Она смотрела на него отсутствующим взглядом, до нее не доходит сказанное, или она не согласна, и он сердито спросил:

— Ты меня слышишь?

— Слышу, Рока, но по правде сказать, не понимаю. Ты что, работаешь один, кустарь-одиночка?

— Почему ты так решила?

— Ты мне излагаешь ситуацию, как будто твои компаньоны с луны свалились вчера вечером, а до этого ты не был связан с ними никак. Ведь был же? Так в чем теперь дело? Ты стал директором и решил, кого хочу выбрасываю, кого хочу ставлю. Но ведь у них давно отлаженная система.

Он уже слышал об этом — систему надо усложнять, а не упрощать. Неужели он один такой баран непонимающий? Разве платить кому попало означает усложнять?

— Рока, если ты идешь на разрыв, то обязан подключить их к другому источнику.

— Но у них же шайка, банда, мафия!

— Рока, что за слова? Разве ты не с ними? И что ты будешь делать без них?

— Все прощать? — закричал он. — До каких пор?!

— Сделай вид, будто ты не видишь их козней. Ты еще раз убедился, что нужно платить.

— Да-а, убедили, — сказал он после молчания.

— Они могут убрать тебя как не соответствующего должности.

— Ты как будто заодно с ними.

— Я вынуждена говорить об их интересах, потому что ты не прав. Ради нашего благополучия ты обязан платить, иначе развалится ваша фирма. И не пытайся их обмануть, все равно узнают. Тебе надо сыграть простака, будто ты ничего не заподозрил, прокол вышел с накладными и теперь пришла пора Голубю принять меры по охране. Иди к нему — Гриша, маленькое огорчение, ревизия. Сколько тебе нужно, чтобы ты уплатил ребятам?

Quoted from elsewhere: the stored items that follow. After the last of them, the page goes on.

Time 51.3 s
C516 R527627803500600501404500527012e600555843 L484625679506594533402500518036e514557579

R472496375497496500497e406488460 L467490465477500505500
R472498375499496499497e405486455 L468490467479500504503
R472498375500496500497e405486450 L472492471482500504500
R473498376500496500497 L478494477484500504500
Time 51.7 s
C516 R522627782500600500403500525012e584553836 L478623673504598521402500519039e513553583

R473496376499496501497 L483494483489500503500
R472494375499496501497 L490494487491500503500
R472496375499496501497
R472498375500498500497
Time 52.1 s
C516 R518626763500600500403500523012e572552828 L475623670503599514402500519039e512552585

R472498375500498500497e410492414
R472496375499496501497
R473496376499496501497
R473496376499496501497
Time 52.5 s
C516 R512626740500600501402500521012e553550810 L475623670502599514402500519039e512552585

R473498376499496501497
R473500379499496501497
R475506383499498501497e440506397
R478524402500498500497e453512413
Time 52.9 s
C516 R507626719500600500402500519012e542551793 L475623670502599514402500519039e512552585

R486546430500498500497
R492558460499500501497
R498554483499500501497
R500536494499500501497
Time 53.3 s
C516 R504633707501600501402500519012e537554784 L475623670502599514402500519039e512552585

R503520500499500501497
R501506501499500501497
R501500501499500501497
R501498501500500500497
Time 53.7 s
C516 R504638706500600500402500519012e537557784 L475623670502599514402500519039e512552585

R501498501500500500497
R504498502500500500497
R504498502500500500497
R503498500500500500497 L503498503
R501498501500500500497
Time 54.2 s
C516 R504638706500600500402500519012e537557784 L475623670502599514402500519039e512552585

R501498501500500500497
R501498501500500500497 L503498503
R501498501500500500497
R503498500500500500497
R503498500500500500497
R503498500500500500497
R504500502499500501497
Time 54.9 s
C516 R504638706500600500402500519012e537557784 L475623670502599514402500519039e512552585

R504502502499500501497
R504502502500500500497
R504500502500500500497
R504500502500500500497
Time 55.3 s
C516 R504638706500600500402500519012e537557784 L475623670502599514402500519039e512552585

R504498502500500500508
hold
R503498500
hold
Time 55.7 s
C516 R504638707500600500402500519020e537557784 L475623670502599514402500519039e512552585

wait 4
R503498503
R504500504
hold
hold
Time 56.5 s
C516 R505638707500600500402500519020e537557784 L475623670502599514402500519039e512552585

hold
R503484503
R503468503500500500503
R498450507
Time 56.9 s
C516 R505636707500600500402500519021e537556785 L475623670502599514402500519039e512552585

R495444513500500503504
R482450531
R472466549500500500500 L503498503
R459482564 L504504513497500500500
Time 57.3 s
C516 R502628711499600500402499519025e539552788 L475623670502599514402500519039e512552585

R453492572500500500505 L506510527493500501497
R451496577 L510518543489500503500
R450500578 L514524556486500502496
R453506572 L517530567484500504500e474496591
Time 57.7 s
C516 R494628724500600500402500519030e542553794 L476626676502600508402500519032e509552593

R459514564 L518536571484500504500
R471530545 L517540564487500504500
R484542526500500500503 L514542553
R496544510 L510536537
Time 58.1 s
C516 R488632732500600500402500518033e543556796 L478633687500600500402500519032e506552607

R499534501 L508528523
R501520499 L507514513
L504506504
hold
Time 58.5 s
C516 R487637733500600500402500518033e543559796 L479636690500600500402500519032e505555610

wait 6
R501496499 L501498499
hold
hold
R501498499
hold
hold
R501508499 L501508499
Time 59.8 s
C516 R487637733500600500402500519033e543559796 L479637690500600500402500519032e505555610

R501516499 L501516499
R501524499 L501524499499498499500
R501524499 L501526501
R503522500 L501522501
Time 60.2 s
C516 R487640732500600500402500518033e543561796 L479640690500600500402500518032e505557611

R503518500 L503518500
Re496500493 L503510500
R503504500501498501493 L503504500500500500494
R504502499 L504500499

Она права — сделать вид. Они и делают ему вид — Шибер мужик прямой, крепкий, его все таким знали, но в схватке с ними, с Гришей в частности, то и дело вылезал из него другой, горбатенький, плюгавенький, жадненький — плюнуть и растереть. Гриша с Мишей без особых усилий выставляют Шибера жлобом, а сами выглядят щедрыми натурами, культурными, образованными, с пониманием, с уважением. Походя делают из него мелкого такого мерзавчика.

— Рока, ты сильная личность, позвони ему и скажи, что у тебя по работе неприятности, нужна помощь. Согласен?

Он махнул рукой.

— Согласен. А ты сейчас позвони в больницу, пусть позовут Горобца, и ты скажешь, что ему в пищу подсыпали мышьяк.

— Только и всего?

— Только без хи-хи и ха-ха.

Она взяла справочник, набрала номер и вежливо попросила пригласить к телефону больного по фамилии Горобец.

— Я вас очень прошу, это его сестра говорит.

Ждала с трубкою у щеки и смотрела на Шибаева, подмигивая, совсем девушка, такая молодая, задорная, ей к лицу всякие такие шалости, в детстве она наверняка лупила мальчишек.

— Это Горобец? — Тот подтвердил. Ирма продолжала: — Вам в передачу подложен мышьяк, смертельная доза, учтите

Горобец ответил, что передачи ему не носят, он круглый сирота. К тому же у него диета номер один «А».

— Смертельная доза будет вам подсыпана в диету.